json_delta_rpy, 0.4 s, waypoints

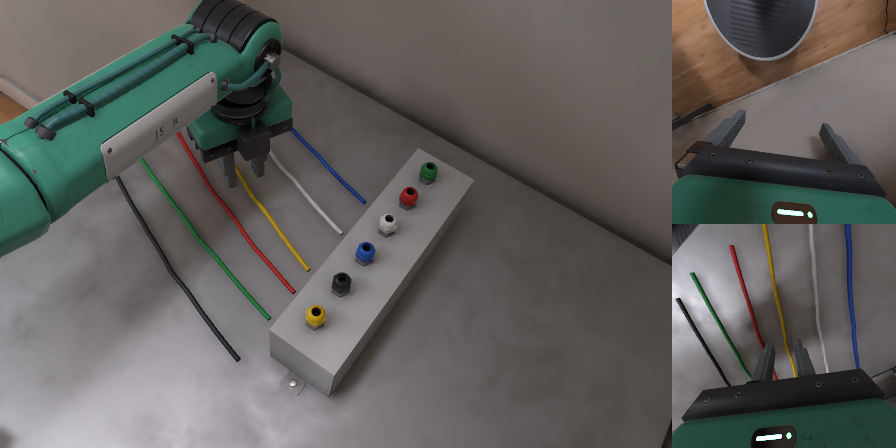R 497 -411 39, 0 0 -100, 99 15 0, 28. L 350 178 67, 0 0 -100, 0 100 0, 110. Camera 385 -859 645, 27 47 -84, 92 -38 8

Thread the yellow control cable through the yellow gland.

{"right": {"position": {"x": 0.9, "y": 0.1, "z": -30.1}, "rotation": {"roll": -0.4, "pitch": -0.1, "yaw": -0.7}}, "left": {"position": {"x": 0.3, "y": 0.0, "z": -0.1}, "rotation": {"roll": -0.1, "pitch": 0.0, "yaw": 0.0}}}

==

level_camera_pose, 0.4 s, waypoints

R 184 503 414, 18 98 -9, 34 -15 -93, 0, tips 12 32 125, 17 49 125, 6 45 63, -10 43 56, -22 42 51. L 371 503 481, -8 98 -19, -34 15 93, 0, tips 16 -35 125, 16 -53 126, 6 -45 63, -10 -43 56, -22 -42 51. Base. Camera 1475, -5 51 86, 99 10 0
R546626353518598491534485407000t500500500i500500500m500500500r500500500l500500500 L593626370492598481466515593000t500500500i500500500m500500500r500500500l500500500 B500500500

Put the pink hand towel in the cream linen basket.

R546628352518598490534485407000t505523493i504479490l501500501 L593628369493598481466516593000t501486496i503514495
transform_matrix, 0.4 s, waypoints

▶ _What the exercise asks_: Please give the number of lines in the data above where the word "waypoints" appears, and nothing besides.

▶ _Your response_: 3